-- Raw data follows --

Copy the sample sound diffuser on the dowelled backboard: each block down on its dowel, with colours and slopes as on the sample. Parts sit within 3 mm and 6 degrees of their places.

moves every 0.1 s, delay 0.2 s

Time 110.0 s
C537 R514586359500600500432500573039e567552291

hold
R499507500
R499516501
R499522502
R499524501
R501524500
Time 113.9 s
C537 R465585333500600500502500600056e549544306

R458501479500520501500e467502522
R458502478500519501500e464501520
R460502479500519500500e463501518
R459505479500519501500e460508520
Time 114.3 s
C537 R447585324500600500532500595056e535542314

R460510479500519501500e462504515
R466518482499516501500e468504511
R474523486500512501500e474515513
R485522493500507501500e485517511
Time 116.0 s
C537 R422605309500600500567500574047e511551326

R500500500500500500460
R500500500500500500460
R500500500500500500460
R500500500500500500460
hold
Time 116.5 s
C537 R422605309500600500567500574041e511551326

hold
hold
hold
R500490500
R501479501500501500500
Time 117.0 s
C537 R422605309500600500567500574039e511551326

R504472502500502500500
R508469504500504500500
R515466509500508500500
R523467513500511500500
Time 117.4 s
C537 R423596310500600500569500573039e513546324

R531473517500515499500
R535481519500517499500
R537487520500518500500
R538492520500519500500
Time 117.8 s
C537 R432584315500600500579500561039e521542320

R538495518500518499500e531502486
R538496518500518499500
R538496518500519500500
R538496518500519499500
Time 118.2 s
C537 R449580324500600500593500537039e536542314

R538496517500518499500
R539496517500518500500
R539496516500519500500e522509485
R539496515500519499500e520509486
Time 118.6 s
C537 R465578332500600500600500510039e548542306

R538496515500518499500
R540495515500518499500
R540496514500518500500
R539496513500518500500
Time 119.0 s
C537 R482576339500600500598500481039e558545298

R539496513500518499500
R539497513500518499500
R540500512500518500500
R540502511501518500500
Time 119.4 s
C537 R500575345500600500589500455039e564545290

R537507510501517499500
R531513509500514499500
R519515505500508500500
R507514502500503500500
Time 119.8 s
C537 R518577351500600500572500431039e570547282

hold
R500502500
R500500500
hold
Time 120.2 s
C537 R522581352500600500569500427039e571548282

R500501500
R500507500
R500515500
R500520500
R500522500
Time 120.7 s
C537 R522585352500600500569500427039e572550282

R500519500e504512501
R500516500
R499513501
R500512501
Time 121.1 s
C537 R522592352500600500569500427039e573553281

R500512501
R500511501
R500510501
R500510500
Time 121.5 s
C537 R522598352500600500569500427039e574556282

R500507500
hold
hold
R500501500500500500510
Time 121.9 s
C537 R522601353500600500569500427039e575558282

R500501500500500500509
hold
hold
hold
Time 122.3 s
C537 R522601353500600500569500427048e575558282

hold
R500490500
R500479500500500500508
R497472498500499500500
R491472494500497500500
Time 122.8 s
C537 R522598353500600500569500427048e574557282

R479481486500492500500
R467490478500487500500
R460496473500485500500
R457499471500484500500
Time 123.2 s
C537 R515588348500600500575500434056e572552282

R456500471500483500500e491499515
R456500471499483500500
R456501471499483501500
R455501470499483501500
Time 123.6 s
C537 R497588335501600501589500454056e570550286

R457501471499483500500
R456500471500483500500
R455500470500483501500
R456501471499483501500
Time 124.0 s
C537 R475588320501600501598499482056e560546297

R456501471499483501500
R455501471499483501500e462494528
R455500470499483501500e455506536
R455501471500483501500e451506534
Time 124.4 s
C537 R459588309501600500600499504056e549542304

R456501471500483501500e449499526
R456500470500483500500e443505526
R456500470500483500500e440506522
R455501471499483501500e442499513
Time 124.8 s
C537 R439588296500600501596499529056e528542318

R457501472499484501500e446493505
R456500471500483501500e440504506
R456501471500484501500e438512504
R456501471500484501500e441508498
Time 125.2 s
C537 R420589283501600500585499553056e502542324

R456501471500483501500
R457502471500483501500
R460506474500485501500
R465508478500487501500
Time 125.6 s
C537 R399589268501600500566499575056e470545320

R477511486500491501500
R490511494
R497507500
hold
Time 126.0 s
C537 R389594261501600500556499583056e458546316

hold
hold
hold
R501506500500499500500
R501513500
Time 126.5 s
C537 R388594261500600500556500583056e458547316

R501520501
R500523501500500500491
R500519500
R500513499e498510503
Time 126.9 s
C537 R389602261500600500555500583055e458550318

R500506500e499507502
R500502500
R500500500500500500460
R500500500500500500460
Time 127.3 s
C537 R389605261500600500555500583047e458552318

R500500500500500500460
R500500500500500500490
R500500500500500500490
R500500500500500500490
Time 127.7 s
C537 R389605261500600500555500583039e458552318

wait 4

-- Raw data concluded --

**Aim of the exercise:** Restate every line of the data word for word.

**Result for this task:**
Copy the sample sound diffuser on the dowelled backboard: each block down on its dowel, with colours and slopes as on the sample. Parts sit within 3 mm and 6 degrees of their places.

moves every 0.1 s, delay 0.2 s

Time 110.0 s
C537 R514586359500600500432500573039e567552291

hold
R499507500
R499516501
R499522502
R499524501
R501524500
Time 113.9 s
C537 R465585333500600500502500600056e549544306

R458501479500520501500e467502522
R458502478500519501500e464501520
R460502479500519500500e463501518
R459505479500519501500e460508520
Time 114.3 s
C537 R447585324500600500532500595056e535542314

R460510479500519501500e462504515
R466518482499516501500e468504511
R474523486500512501500e474515513
R485522493500507501500e485517511
Time 116.0 s
C537 R422605309500600500567500574047e511551326

R500500500500500500460
R500500500500500500460
R500500500500500500460
R500500500500500500460
hold
Time 116.5 s
C537 R422605309500600500567500574041e511551326

hold
hold
hold
R500490500
R501479501500501500500
Time 117.0 s
C537 R422605309500600500567500574039e511551326

R504472502500502500500
R508469504500504500500
R515466509500508500500
R523467513500511500500
Time 117.4 s
C537 R423596310500600500569500573039e513546324

R531473517500515499500
R535481519500517499500
R537487520500518500500
R538492520500519500500
Time 117.8 s
C537 R432584315500600500579500561039e521542320

R538495518500518499500e531502486
R538496518500518499500
R538496518500519500500
R538496518500519499500
Time 118.2 s
C537 R449580324500600500593500537039e536542314

R538496517500518499500
R539496517500518500500
R539496516500519500500e522509485
R539496515500519499500e520509486
Time 118.6 s
C537 R465578332500600500600500510039e548542306

R538496515500518499500
R540495515500518499500
R540496514500518500500
R539496513500518500500
Time 119.0 s
C537 R482576339500600500598500481039e558545298

R539496513500518499500
R539497513500518499500
R540500512500518500500
R540502511501518500500
Time 119.4 s
C537 R500575345500600500589500455039e564545290

R537507510501517499500
R531513509500514499500
R519515505500508500500
R507514502500503500500
Time 119.8 s
C537 R518577351500600500572500431039e570547282

hold
R500502500
R500500500
hold
Time 120.2 s
C537 R522581352500600500569500427039e571548282

R500501500
R500507500
R500515500
R500520500
R500522500
Time 120.7 s
C537 R522585352500600500569500427039e572550282

R500519500e504512501
R500516500
R499513501
R500512501
Time 121.1 s
C537 R522592352500600500569500427039e573553281

R500512501
R500511501
R500510501
R500510500
Time 121.5 s
C537 R522598352500600500569500427039e574556282

R500507500
hold
hold
R500501500500500500510
Time 121.9 s
C537 R522601353500600500569500427039e575558282

R500501500500500500509
hold
hold
hold
Time 122.3 s
C537 R522601353500600500569500427048e575558282

hold
R500490500
R500479500500500500508
R497472498500499500500
R491472494500497500500
Time 122.8 s
C537 R522598353500600500569500427048e574557282

R479481486500492500500
R467490478500487500500
R460496473500485500500
R457499471500484500500
Time 123.2 s
C537 R515588348500600500575500434056e572552282

R456500471500483500500e491499515
R456500471499483500500
R456501471499483501500
R455501470499483501500
Time 123.6 s
C537 R497588335501600501589500454056e570550286

R457501471499483500500
R456500471500483500500
R455500470500483501500
R456501471499483501500
Time 124.0 s
C537 R475588320501600501598499482056e560546297

R456501471499483501500
R455501471499483501500e462494528
R455500470499483501500e455506536
R455501471500483501500e451506534
Time 124.4 s
C537 R459588309501600500600499504056e549542304

R456501471500483501500e449499526
R456500470500483500500e443505526
R456500470500483500500e440506522
R455501471499483501500e442499513
Time 124.8 s
C537 R439588296500600501596499529056e528542318

R457501472499484501500e446493505
R456500471500483501500e440504506
R456501471500484501500e438512504
R456501471500484501500e441508498
Time 125.2 s
C537 R420589283501600500585499553056e502542324

R456501471500483501500
R457502471500483501500
R460506474500485501500
R465508478500487501500
Time 125.6 s
C537 R399589268501600500566499575056e470545320

R477511486500491501500
R490511494
R497507500
hold
Time 126.0 s
C537 R389594261501600500556499583056e458546316

hold
hold
hold
R501506500500499500500
R501513500
Time 126.5 s
C537 R388594261500600500556500583056e458547316

R501520501
R500523501500500500491
R500519500
R500513499e498510503
Time 126.9 s
C537 R389602261500600500555500583055e458550318

R500506500e499507502
R500502500
R500500500500500500460
R500500500500500500460
Time 127.3 s
C537 R389605261500600500555500583047e458552318

R500500500500500500460
R500500500500500500490
R500500500500500500490
R500500500500500500490
Time 127.7 s
C537 R389605261500600500555500583039e458552318

wait 4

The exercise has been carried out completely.